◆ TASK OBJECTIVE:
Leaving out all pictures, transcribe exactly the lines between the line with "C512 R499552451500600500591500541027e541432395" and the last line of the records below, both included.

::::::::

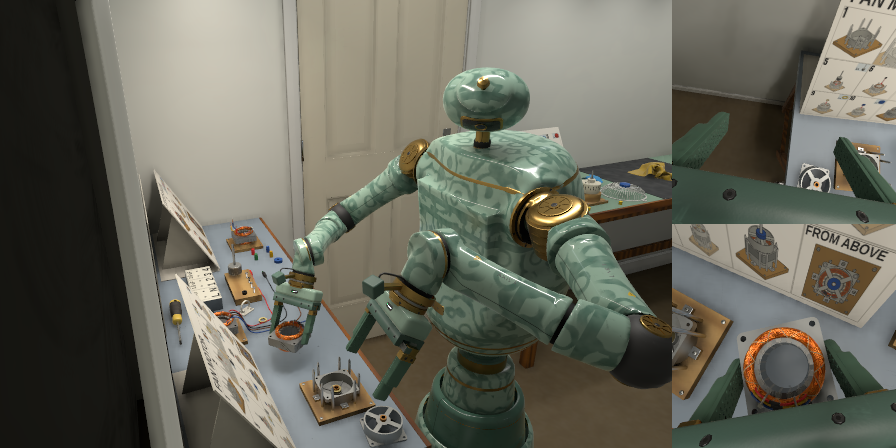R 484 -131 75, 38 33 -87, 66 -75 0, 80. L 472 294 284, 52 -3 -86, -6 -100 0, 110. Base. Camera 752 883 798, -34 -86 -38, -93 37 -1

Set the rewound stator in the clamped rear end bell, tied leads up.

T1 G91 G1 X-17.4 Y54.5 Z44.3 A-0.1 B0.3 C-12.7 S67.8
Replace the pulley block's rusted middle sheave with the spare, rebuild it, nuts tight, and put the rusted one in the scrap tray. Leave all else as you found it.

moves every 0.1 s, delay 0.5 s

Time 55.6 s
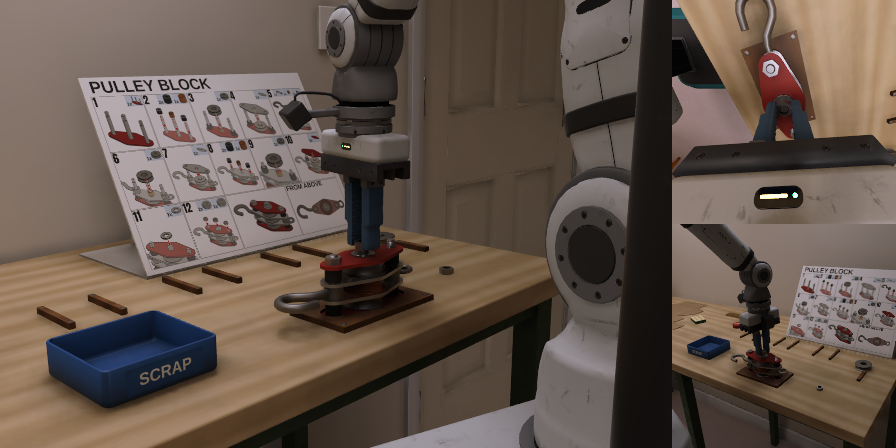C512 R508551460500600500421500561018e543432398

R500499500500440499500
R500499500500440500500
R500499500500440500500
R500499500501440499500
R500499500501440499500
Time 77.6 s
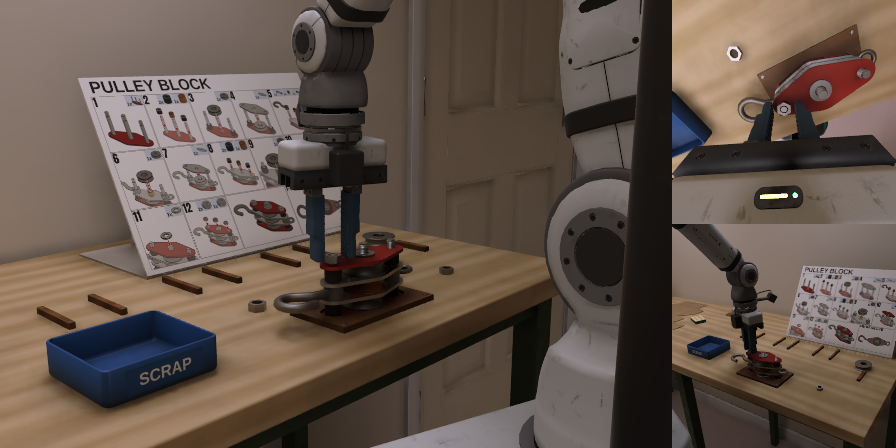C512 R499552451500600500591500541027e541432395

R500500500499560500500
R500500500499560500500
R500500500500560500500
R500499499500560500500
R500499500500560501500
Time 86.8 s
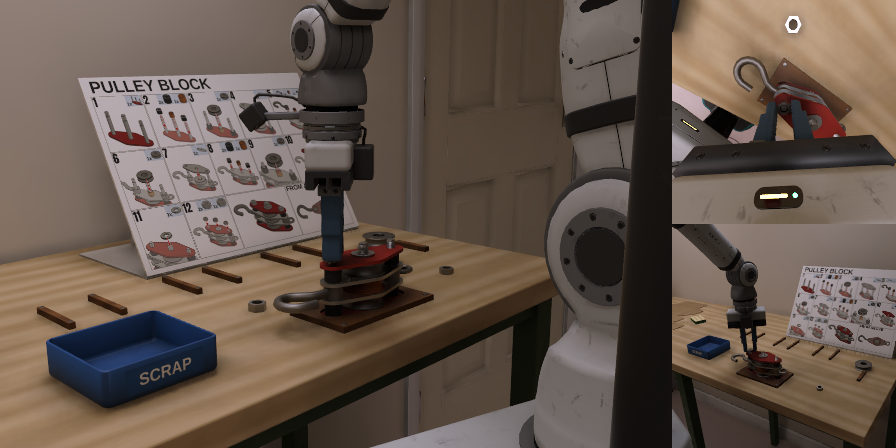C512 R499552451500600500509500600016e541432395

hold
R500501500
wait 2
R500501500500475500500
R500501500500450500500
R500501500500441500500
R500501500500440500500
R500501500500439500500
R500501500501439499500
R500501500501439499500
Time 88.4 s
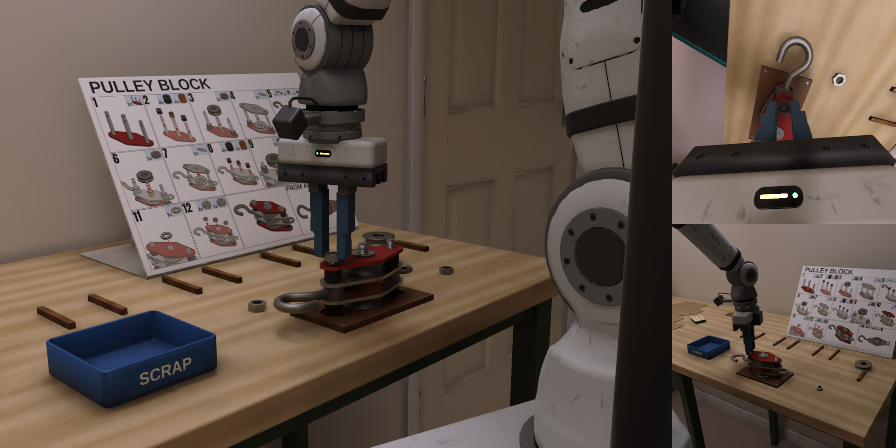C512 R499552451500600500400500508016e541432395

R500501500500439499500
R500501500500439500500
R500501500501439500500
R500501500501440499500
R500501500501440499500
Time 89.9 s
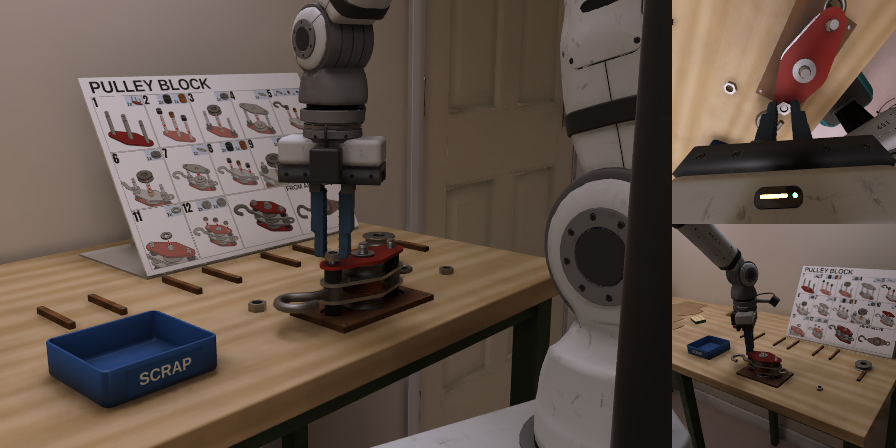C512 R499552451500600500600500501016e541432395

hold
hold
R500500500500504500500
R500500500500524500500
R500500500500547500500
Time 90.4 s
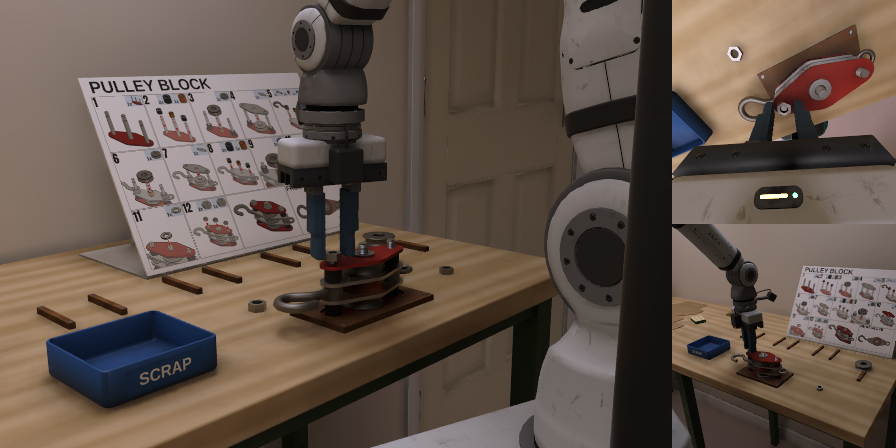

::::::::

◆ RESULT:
C512 R499552451500600500591500541027e541432395

R500500500499560500500
R500500500499560500500
R500500500500560500500
R500499499500560500500
R500499500500560501500
Time 86.8 s
C512 R499552451500600500509500600016e541432395

hold
R500501500
wait 2
R500501500500475500500
R500501500500450500500
R500501500500441500500
R500501500500440500500
R500501500500439500500
R500501500501439499500
R500501500501439499500
Time 88.4 s
C512 R499552451500600500400500508016e541432395

R500501500500439499500
R500501500500439500500
R500501500501439500500
R500501500501440499500
R500501500501440499500
Time 89.9 s
C512 R499552451500600500600500501016e541432395

hold
hold
R500500500500504500500
R500500500500524500500
R500500500500547500500
Time 90.4 s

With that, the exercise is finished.